Why doesn't $d(x_n,x_{n+1})\rightarrow 0$ as $n\rightarrow\infty$ imply ${x_n}$ is Cauchy?

$$\textstyle 0,\,{1\over 2},\, 1,\, {2\over 3},\,{1\over 3},\,{0},\,{1\over 4},\,{2\over 4},\,{3\over 4},\,1,\,{4\over 5},\,{3\over 5},\,{2\over 5},\,{1\over 5}, \,0, \ldots$$

The standard example is the sequence $(s_n)$ of partial sums of the harmonic series. Formally, $$s_n=\sum_{k=1}^n \frac{1}{k}.$$

Note that $d(s_n,s_{n+1})=\frac{1}{n+1}$. It is clear that $d(s_n, s_{n+1})\to 0$ as $n\to\infty$.

But the sequence $(s_n)$ is not Cauchy. For given any $m$, we can find $n$ such that $d(s_m,s_n)$ is arbitrarily large. This is because the sequence $(s_n)$ diverges to infinity. We omit the proof, since you have likely already seen a proof that $\sum_{k=1}^\infty \frac{1}{k}$ diverges.

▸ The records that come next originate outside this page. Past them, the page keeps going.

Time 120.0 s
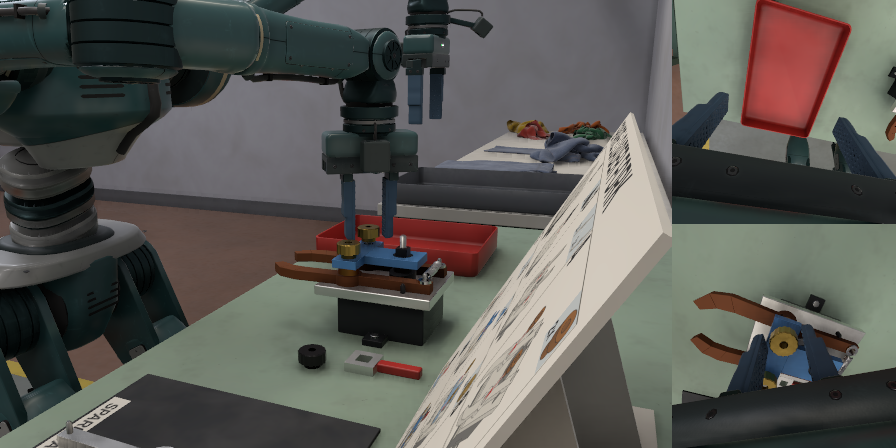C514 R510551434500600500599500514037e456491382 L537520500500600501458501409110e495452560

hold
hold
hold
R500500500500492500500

Let $$ s_{n}:= \sum_{i=1}^{n} \frac{1}{i}. $$ Then $$ s_{n+1}-s_{n} = \frac{1}{n+1} \to 0 $$ as $n\to \infty$. However, this sequence is not Cauchy, as for any $\varepsilon > 0$, there is no $N$ such that $ |s_{m}-s_{n}| < \varepsilon $ for all $n,m\ge N$. In fact, $$ \lim_{m\to\infty} |s_{m}-s_{n}| = \infty, $$ for any $n$.

The "for all" quantifier on $m$ and $n$ is what confuses people about Cauchy sequences.